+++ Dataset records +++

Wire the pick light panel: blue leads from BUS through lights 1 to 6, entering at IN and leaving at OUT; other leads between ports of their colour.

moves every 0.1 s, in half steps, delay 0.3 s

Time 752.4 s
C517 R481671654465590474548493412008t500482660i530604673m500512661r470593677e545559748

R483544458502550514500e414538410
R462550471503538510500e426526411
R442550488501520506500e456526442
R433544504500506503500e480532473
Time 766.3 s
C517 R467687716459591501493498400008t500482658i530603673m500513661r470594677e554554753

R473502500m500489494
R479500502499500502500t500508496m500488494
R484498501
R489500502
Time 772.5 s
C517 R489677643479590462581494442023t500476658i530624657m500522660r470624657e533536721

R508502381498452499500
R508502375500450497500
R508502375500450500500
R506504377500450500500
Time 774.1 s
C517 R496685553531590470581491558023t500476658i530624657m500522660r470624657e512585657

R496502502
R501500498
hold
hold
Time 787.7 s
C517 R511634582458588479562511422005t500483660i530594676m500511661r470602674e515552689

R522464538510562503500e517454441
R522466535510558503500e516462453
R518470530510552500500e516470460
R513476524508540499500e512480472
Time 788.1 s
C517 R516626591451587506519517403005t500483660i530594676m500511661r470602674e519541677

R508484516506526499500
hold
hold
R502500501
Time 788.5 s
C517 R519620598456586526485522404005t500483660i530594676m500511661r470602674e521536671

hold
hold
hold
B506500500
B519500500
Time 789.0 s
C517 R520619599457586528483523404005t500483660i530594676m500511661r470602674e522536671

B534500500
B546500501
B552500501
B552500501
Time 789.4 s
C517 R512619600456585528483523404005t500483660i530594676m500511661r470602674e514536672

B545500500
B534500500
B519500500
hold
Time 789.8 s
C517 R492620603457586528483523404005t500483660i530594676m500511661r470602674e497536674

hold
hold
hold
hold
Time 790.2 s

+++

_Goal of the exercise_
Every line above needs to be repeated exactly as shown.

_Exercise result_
Wire the pick light panel: blue leads from BUS through lights 1 to 6, entering at IN and leaving at OUT; other leads between ports of their colour.

moves every 0.1 s, in half steps, delay 0.3 s

Time 752.4 s
C517 R481671654465590474548493412008t500482660i530604673m500512661r470593677e545559748

R483544458502550514500e414538410
R462550471503538510500e426526411
R442550488501520506500e456526442
R433544504500506503500e480532473
Time 766.3 s
C517 R467687716459591501493498400008t500482658i530603673m500513661r470594677e554554753

R473502500m500489494
R479500502499500502500t500508496m500488494
R484498501
R489500502
Time 772.5 s
C517 R489677643479590462581494442023t500476658i530624657m500522660r470624657e533536721

R508502381498452499500
R508502375500450497500
R508502375500450500500
R506504377500450500500
Time 774.1 s
C517 R496685553531590470581491558023t500476658i530624657m500522660r470624657e512585657

R496502502
R501500498
hold
hold
Time 787.7 s
C517 R511634582458588479562511422005t500483660i530594676m500511661r470602674e515552689

R522464538510562503500e517454441
R522466535510558503500e516462453
R518470530510552500500e516470460
R513476524508540499500e512480472
Time 788.1 s
C517 R516626591451587506519517403005t500483660i530594676m500511661r470602674e519541677

R508484516506526499500
hold
hold
R502500501
Time 788.5 s
C517 R519620598456586526485522404005t500483660i530594676m500511661r470602674e521536671

hold
hold
hold
B506500500
B519500500
Time 789.0 s
C517 R520619599457586528483523404005t500483660i530594676m500511661r470602674e522536671

B534500500
B546500501
B552500501
B552500501
Time 789.4 s
C517 R512619600456585528483523404005t500483660i530594676m500511661r470602674e514536672

B545500500
B534500500
B519500500
hold
Time 789.8 s
C517 R492620603457586528483523404005t500483660i530594676m500511661r470602674e497536674

hold
hold
hold
hold
Time 790.2 s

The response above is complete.